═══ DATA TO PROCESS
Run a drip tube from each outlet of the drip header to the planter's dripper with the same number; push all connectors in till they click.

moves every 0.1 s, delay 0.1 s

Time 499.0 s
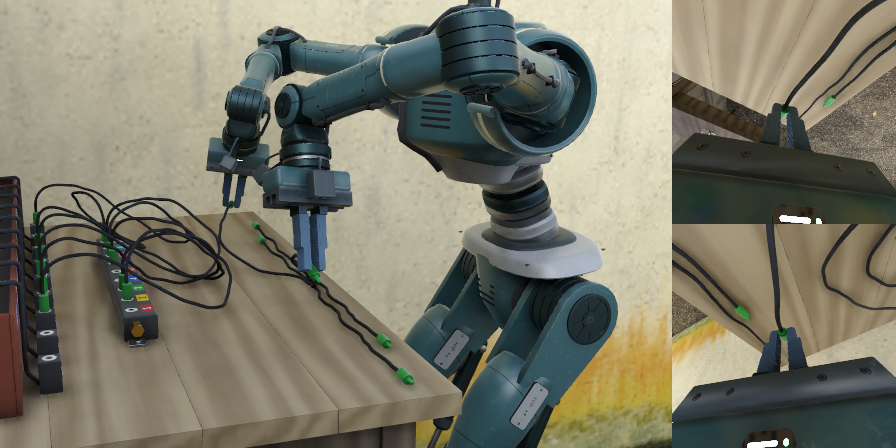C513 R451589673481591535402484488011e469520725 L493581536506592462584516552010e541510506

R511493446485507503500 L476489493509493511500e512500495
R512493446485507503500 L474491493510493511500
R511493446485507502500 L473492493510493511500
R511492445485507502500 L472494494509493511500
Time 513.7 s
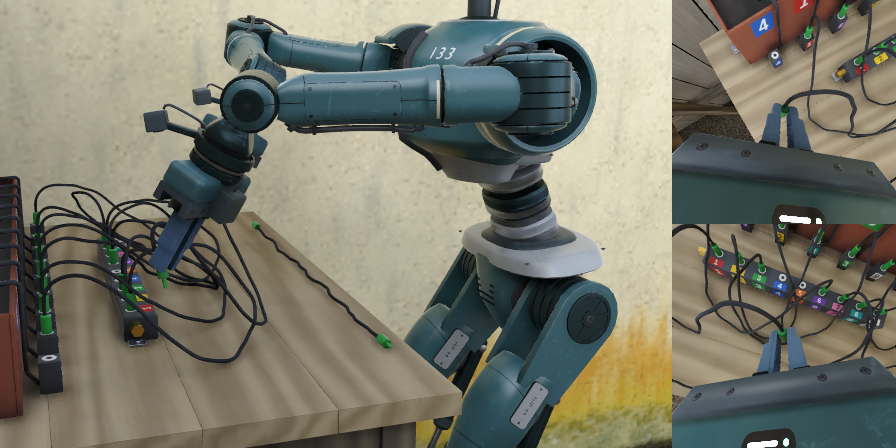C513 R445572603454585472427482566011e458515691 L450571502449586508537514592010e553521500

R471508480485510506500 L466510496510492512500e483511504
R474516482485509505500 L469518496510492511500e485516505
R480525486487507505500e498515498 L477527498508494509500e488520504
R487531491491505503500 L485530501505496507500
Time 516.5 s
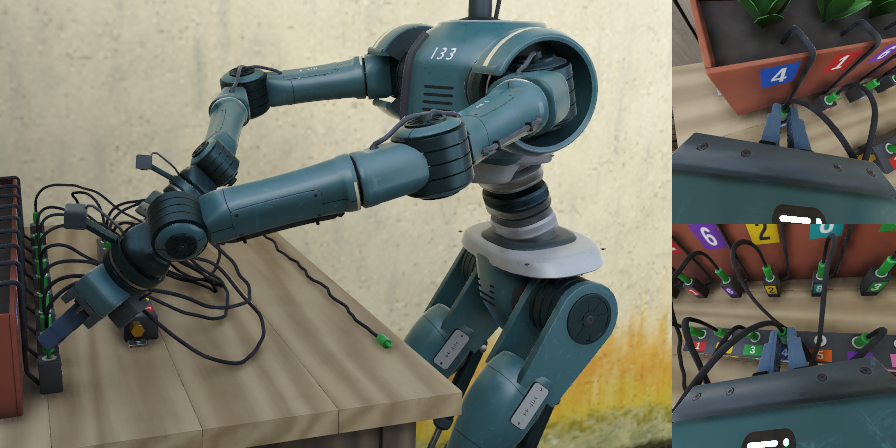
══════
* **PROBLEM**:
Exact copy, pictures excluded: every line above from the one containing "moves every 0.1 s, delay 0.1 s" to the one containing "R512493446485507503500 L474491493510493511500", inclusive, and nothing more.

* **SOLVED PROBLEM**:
moves every 0.1 s, delay 0.1 s

Time 499.0 s
C513 R451589673481591535402484488011e469520725 L493581536506592462584516552010e541510506

R511493446485507503500 L476489493509493511500e512500495
R512493446485507503500 L474491493510493511500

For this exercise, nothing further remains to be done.